Age: Measures participants age

Social Media Use: Measures a participants use of Social Media (variables are standardised)

Highest Qualification: Measures a participants level of qualification

Household Income: Measures a participants income on an ordinal scale

Strain: Measures a participants level of strain (variable based on EFA and scores are standardised)

## Linear Regression: Step-by-Step Video Guides

The below vide takes your through how to run a linear regression in Jamovi.

Often you will have more than one independent predictor variable. You can just add these into your model, or you can use something called Block-wise entry. This tells you whether the additional variables you have entered make a difference to your overall model.
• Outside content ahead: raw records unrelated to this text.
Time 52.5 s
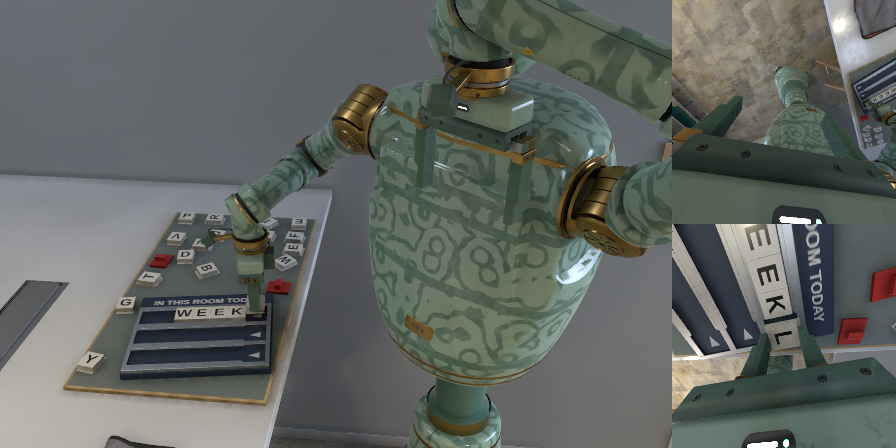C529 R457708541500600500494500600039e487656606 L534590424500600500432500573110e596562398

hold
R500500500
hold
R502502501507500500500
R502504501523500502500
Once you are happy with your model, you will need to check whether the Regression assumptions are met. If they are not consider adding additional explanatory variables. But don't just add variables for the sake if it.

If the assumptions are still not met consider transforming your variables and use a Logistic regression instead.
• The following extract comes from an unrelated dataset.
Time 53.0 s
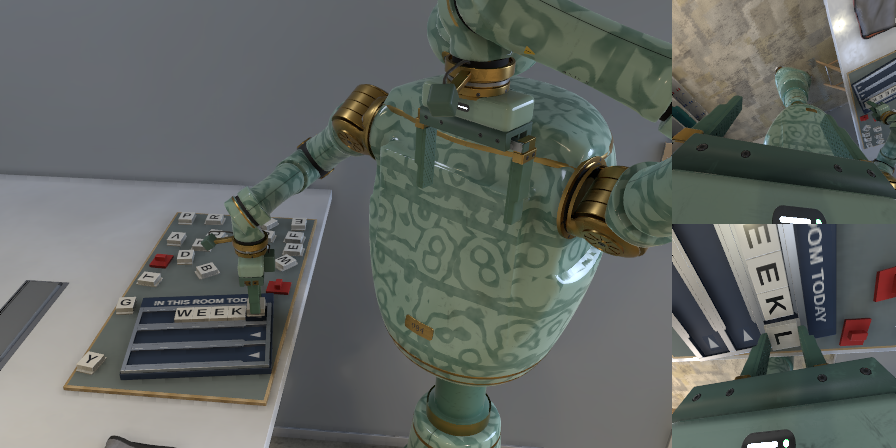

## Hypothesis for Linear Regressions

H0: There is no correlation between Age, Social Media Use, income and Strain and a persons extremism score.

Ha: There is a significant correlation between Age, Social Media Use, income and Strain and a persons extremism score.
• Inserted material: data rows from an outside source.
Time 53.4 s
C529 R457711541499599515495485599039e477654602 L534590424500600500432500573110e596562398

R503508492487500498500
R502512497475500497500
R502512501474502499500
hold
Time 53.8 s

## Linear Regression: Step-by-Step Guide

1.

Analyses > Regression

Navigate to Analyses > Regression > Linear Regression.

You should now be able to add all of the above variables into the boxes.

2.

Simple Linear Regression

Let's start with a simple linear regression. Use the following:

Now select your Extremism Score Scaled and drag it into the Dependent Variable space. Then Drag Age to the Covariate (Independent Variable) space

Initial results should appear on the right.

Let's add some additional information to our results. Navigate to Model Fit and remove R. Now add RSquared. The results should appear in your table instantly.

Now Navigate to Model Coefficients. Here we can add the confidence intervals for our model coefficients. You can also add standardise coefficients with confidence intervals.

Let's also quickly visualise the outcome.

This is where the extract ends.